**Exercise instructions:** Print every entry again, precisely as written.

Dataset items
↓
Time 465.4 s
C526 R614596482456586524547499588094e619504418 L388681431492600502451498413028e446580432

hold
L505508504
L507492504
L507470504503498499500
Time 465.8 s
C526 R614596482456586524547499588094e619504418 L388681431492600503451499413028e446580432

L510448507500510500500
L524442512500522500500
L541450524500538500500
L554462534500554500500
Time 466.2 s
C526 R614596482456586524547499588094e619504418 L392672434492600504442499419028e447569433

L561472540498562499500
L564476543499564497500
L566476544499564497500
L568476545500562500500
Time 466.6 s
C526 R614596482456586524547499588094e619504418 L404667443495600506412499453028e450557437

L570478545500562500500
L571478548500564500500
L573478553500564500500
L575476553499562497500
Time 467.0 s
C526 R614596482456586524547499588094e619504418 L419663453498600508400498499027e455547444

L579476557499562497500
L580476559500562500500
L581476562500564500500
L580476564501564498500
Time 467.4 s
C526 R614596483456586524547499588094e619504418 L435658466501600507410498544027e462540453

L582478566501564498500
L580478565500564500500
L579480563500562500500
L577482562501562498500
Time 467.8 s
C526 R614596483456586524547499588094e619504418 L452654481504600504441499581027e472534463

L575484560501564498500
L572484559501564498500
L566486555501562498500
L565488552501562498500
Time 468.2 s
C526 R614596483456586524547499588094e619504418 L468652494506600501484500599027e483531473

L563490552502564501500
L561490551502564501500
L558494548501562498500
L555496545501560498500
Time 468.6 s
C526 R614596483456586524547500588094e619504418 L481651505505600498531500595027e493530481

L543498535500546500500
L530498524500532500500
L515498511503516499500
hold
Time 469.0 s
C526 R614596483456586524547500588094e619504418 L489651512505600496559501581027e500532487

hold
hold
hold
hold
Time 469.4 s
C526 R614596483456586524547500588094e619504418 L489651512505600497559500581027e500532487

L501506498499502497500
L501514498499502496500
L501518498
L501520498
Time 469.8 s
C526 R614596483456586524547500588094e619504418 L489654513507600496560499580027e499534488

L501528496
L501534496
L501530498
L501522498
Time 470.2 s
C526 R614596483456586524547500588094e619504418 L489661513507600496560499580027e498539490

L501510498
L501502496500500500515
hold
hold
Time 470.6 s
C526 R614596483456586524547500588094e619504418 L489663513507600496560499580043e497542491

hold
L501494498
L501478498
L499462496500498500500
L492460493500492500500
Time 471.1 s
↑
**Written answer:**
Time 465.4 s
C526 R614596482456586524547499588094e619504418 L388681431492600502451498413028e446580432

hold
L505508504
L507492504
L507470504503498499500
Time 465.8 s
C526 R614596482456586524547499588094e619504418 L388681431492600503451499413028e446580432

L510448507500510500500
L524442512500522500500
L541450524500538500500
L554462534500554500500
Time 466.2 s
C526 R614596482456586524547499588094e619504418 L392672434492600504442499419028e447569433

L561472540498562499500
L564476543499564497500
L566476544499564497500
L568476545500562500500
Time 466.6 s
C526 R614596482456586524547499588094e619504418 L404667443495600506412499453028e450557437

L570478545500562500500
L571478548500564500500
L573478553500564500500
L575476553499562497500
Time 467.0 s
C526 R614596482456586524547499588094e619504418 L419663453498600508400498499027e455547444

L579476557499562497500
L580476559500562500500
L581476562500564500500
L580476564501564498500
Time 467.4 s
C526 R614596483456586524547499588094e619504418 L435658466501600507410498544027e462540453

L582478566501564498500
L580478565500564500500
L579480563500562500500
L577482562501562498500
Time 467.8 s
C526 R614596483456586524547499588094e619504418 L452654481504600504441499581027e472534463

L575484560501564498500
L572484559501564498500
L566486555501562498500
L565488552501562498500
Time 468.2 s
C526 R614596483456586524547499588094e619504418 L468652494506600501484500599027e483531473

L563490552502564501500
L561490551502564501500
L558494548501562498500
L555496545501560498500
Time 468.6 s
C526 R614596483456586524547500588094e619504418 L481651505505600498531500595027e493530481

L543498535500546500500
L530498524500532500500
L515498511503516499500
hold
Time 469.0 s
C526 R614596483456586524547500588094e619504418 L489651512505600496559501581027e500532487

hold
hold
hold
hold
Time 469.4 s
C526 R614596483456586524547500588094e619504418 L489651512505600497559500581027e500532487

L501506498499502497500
L501514498499502496500
L501518498
L501520498
Time 469.8 s
C526 R614596483456586524547500588094e619504418 L489654513507600496560499580027e499534488

L501528496
L501534496
L501530498
L501522498
Time 470.2 s
C526 R614596483456586524547500588094e619504418 L489661513507600496560499580027e498539490

L501510498
L501502496500500500515
hold
hold
Time 470.6 s
C526 R614596483456586524547500588094e619504418 L489663513507600496560499580043e497542491

hold
L501494498
L501478498
L499462496500498500500
L492460493500492500500
Time 471.1 s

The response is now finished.